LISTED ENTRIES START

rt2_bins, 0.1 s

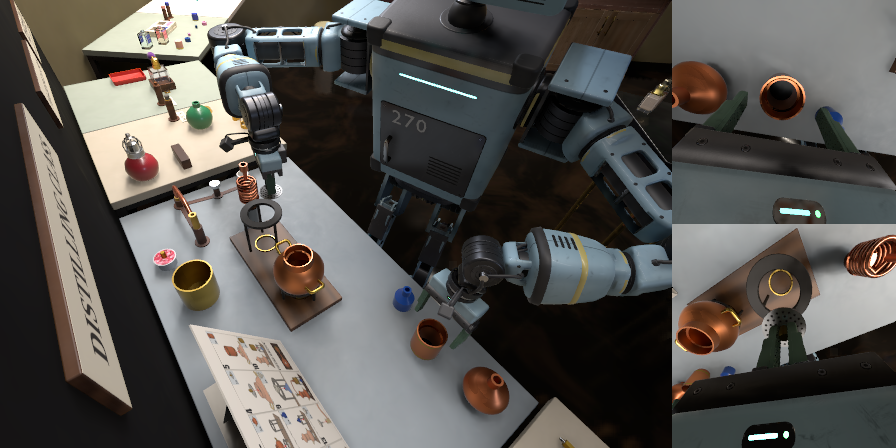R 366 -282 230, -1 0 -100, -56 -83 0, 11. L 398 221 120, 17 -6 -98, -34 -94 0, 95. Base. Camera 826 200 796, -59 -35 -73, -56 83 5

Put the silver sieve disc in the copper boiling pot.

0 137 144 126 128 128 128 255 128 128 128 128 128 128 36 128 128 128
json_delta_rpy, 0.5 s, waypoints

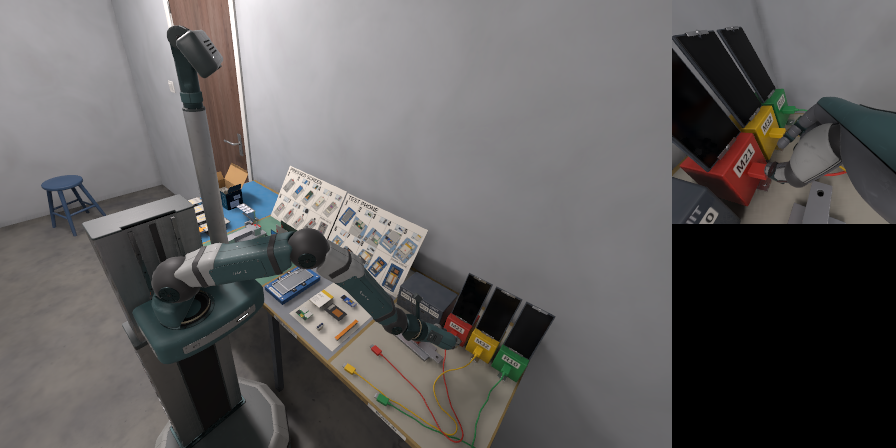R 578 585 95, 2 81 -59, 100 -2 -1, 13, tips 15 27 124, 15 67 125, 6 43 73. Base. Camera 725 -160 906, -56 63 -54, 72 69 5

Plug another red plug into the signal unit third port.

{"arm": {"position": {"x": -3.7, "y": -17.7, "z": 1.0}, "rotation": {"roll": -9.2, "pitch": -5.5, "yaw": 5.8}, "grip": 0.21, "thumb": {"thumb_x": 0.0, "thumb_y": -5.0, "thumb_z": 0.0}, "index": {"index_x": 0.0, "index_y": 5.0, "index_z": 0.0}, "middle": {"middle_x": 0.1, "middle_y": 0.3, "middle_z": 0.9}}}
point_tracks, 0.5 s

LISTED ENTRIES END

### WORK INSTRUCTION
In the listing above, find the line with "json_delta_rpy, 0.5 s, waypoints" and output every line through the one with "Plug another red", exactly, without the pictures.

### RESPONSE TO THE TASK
json_delta_rpy, 0.5 s, waypoints

R 578 585 95, 2 81 -59, 100 -2 -1, 13, tips 15 27 124, 15 67 125, 6 43 73. Base. Camera 725 -160 906, -56 63 -54, 72 69 5

Plug another red plug into the signal unit third port.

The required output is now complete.